Je retrouve Ed à la Maroquinerie un peu avant, on prend un verre dans la petite cour désertée, attablés à une table humide. Il n’en revient toujours pas que je ne connaisse pas OMD ; après Enola Gay il me conseille Electricity. Agréable surprise, nous sommes rejoints par AC&P et Pheel.

En bas, l’atmosphère suinte le Black XS de Paco Rabane, sponsor du festival. D’après Pheel, très en forme, « En fait ça sent comme le désodorisant de voiture ! » AC&P n’est pas en reste : « Est-ce que tu es homosexuel ? » demande-t-il à Ed, qui, comme la décence l’exige, refuse de répondre à pareil outrage.

Une jeune fille écrit le nom du groupe au stylo bleu sur une pancarte blanche, dessine des étoiles à six branches. Digitalism : trois jeunes Allemands, des machines, une guitare. Leur électro n’est pas désagréable, sans être marquante. Il manque un je-ne-sais-quoi pour fixer mon attention. Une batterie ? Moins de machines et plus d’instruments ? Plus de mouvement, plus de ferveur ? Leur prestation s’achève sur une version bis d’un morceau qu’ils venaient de jouer. Je n’arrive pas à faire le lien. Que de distraction.

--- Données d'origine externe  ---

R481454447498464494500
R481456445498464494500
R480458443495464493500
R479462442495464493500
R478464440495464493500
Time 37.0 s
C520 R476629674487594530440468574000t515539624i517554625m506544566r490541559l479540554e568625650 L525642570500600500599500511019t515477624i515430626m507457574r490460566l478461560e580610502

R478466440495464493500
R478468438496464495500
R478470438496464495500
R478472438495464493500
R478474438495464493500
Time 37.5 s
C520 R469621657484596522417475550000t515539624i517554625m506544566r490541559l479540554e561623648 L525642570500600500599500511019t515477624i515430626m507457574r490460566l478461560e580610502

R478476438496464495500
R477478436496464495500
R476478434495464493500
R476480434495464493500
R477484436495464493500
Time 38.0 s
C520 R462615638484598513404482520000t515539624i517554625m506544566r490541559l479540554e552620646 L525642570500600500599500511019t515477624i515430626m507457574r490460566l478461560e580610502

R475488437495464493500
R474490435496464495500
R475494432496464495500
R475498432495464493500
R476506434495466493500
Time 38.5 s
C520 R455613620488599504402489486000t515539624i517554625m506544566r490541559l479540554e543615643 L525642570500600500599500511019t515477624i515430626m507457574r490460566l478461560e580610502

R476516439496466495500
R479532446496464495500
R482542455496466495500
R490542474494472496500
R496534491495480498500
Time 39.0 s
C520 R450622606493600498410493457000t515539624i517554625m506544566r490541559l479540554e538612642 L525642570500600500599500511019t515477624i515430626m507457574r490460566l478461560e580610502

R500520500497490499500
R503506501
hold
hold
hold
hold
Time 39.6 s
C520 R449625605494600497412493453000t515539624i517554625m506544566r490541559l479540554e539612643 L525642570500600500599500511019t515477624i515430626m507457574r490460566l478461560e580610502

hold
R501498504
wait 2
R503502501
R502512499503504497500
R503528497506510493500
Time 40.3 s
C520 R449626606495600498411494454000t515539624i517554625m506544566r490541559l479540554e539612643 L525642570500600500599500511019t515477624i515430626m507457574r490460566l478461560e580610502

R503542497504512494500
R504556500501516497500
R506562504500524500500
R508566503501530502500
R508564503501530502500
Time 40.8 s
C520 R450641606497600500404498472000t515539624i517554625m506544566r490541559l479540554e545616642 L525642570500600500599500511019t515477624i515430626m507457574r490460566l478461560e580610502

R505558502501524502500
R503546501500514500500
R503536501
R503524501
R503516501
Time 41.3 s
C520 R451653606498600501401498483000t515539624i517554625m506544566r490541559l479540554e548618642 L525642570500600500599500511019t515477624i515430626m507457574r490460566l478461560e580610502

Par contre, The Infadels parviennent à m’attraper sans problème. Drôle de mélange que leur joyeux bordel tout feu tout flamme, volontiers saturé, qui me rappelle par moments ce que peut donner The Faint sur scène, en plus rock. Claviers, basse, batterie, tout tient la route. Dans ses interactions avec le public, le chanteur flirte avec le ridicule en se gardant bien de franchir la ligne rouge. Il aura montré sa langue sous toutes ses coutures, éperdument cherché les hurlements du public (qui viendront timidement), ponctué ses interventions de tant de « fucking » que je reste dubitatif quant à la qualité de sa vie sexuelle. Mais rien de grave, le groupe se donne, et réserve quelques jolies surprises sous forme d’accalmies aériennes au milieu de leur débauche d’énergie. Agréable découverte que ces Infadels.

Vient le tour des Black Strobe, Ivan Smagghe et Arnaud Rebotini, accompagnés de Siskid et d’un jeune (et joli) batteur. Que de sérieux et de suffisance pour une prestation ô combien douteuse… Siskid semble se faire chier devant son clavier, il clope pendant les pauses en attendant que ça se passe, il gratte sa guitare d’un air mécanique et absent. Rebotini, sorte de colosse brutal et maladroit au look improbable mais indubitablement patibulaire, s’évertue à beugler tout ce qu’il peut. Il tente d’arracher le micro à son trépied telle la rock-star qu’il ne sera jamais, le fil s’emmêle, tout manque de s’effondrer. Quant à lui, Smagghe reste introuvable… Planqué en coulisses, derrière une machine ? Le show sonne faux, les aboiements de Rebotini comme la comédie scénique qu’on tente de nous jouer. Je respire un peu pendant les pistes instrumentales où je retrouve le plaisir martial des martèlements de leur musique. Mais les Black Strobe manquent de variété dans leur noirceur. Sur la longueur, cela devient lassant et je sombre dans l’indifférence. Surnageant de la litanie, le frêle batteur se démène, forcené, bouche bée, le regard halluciné. Ainsi réduit en esclavage par deux electro-sadiques, on lui prête les pires souffrances dans ce marathon de percussions, course ininterrompue vers la fin du concert qui tarde à venir. Il relève le défi sans broncher, impeccable. Respect. Reste tout de même une grosse déception ; les Black Strobe ne semblent pas fait pour le live. Je retourne à mes mp3.